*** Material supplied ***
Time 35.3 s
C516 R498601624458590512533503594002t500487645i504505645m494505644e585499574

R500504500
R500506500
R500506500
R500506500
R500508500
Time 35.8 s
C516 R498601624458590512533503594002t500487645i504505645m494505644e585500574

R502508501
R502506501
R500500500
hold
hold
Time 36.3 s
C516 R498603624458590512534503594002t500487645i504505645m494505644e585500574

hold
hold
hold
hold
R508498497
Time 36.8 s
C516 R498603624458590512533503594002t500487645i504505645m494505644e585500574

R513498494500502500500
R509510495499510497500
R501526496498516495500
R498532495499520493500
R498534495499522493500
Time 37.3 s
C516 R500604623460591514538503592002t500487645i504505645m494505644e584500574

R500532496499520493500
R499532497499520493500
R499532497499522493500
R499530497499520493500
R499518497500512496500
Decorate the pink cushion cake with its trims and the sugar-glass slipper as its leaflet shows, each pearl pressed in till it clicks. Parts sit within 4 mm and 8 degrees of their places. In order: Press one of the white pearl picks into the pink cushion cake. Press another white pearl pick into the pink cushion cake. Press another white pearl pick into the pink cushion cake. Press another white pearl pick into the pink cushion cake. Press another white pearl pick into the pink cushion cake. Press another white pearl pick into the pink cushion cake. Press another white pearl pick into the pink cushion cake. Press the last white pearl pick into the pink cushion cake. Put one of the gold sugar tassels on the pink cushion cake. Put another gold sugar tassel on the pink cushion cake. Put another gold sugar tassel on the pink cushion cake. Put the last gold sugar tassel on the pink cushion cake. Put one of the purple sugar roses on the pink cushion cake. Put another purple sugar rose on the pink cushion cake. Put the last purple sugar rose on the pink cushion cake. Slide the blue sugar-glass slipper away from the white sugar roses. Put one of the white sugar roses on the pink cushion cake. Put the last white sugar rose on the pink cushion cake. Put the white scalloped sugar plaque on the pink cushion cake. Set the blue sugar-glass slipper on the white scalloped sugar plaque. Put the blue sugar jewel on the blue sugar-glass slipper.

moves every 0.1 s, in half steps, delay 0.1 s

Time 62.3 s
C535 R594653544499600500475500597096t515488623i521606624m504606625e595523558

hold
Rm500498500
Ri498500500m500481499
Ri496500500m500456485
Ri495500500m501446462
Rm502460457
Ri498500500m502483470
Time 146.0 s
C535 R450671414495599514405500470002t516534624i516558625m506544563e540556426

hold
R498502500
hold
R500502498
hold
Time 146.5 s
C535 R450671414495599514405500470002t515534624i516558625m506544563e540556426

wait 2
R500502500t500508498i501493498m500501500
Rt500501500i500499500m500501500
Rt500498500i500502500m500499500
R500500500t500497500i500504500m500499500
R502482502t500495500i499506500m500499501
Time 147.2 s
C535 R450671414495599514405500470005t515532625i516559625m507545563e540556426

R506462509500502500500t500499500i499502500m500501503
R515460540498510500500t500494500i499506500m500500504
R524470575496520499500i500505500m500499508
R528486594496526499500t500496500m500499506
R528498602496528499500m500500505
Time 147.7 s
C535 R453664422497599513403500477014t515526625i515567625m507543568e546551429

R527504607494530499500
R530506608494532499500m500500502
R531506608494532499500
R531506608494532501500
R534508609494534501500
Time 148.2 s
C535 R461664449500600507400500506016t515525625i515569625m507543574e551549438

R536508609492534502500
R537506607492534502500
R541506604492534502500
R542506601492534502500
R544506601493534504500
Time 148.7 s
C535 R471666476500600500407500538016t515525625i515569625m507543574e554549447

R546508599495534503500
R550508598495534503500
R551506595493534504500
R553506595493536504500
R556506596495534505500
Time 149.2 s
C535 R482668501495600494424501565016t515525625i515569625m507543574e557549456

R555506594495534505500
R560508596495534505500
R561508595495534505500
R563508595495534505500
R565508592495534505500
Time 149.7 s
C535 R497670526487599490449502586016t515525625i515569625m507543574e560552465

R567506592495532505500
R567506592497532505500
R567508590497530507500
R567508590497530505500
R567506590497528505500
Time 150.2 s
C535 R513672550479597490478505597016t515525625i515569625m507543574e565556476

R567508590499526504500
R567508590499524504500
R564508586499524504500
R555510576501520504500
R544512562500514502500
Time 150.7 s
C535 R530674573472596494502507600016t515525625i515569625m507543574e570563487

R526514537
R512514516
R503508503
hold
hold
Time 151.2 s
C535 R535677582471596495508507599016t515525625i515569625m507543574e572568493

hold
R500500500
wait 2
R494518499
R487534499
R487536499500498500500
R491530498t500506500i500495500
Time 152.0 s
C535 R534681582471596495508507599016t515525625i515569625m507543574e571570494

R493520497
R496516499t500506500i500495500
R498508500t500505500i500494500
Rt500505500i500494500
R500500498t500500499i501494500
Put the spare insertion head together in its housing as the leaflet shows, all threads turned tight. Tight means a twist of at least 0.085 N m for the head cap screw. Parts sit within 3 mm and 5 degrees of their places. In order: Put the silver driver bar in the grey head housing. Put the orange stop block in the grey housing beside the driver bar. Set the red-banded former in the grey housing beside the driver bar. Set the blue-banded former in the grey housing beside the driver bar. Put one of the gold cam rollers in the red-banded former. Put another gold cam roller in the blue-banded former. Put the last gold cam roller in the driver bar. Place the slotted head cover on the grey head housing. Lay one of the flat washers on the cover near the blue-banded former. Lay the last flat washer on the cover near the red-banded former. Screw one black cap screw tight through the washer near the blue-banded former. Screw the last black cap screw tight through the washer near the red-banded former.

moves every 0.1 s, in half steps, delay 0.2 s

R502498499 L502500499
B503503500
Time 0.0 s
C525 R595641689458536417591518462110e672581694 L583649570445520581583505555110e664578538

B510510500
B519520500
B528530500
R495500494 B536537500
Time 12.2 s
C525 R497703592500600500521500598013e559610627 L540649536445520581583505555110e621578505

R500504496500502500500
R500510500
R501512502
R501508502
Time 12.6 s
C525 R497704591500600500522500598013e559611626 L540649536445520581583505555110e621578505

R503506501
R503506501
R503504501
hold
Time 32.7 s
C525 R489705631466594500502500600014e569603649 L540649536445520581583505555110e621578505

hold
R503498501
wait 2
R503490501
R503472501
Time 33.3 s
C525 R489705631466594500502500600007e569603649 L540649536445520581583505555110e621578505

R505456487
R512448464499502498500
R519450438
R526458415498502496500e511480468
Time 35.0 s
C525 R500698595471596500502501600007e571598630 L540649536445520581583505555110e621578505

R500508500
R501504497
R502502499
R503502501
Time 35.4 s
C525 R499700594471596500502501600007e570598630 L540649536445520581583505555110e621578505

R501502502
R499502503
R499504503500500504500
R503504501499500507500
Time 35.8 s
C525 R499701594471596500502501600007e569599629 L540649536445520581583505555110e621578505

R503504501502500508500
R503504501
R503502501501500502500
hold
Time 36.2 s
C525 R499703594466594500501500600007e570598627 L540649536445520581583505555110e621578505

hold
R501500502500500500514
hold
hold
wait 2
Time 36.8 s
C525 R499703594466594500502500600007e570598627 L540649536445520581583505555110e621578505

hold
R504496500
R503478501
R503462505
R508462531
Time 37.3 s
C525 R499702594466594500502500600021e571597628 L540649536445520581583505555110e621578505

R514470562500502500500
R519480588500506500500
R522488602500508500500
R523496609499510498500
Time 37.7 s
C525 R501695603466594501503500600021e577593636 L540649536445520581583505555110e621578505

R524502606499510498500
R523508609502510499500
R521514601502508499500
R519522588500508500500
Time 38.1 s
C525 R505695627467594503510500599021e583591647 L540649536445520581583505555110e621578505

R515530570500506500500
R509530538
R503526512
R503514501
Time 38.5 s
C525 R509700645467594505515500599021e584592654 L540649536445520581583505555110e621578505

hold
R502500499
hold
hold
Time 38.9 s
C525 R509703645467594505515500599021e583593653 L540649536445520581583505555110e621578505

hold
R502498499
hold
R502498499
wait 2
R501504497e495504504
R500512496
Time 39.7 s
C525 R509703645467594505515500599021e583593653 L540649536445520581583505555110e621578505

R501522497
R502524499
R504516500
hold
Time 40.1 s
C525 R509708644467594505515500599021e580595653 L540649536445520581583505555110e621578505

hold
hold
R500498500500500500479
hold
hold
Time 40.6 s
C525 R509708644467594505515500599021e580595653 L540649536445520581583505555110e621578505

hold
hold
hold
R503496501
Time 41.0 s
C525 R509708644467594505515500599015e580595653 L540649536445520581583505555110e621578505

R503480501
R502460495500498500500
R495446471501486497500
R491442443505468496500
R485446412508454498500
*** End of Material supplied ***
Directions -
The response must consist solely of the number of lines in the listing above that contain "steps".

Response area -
2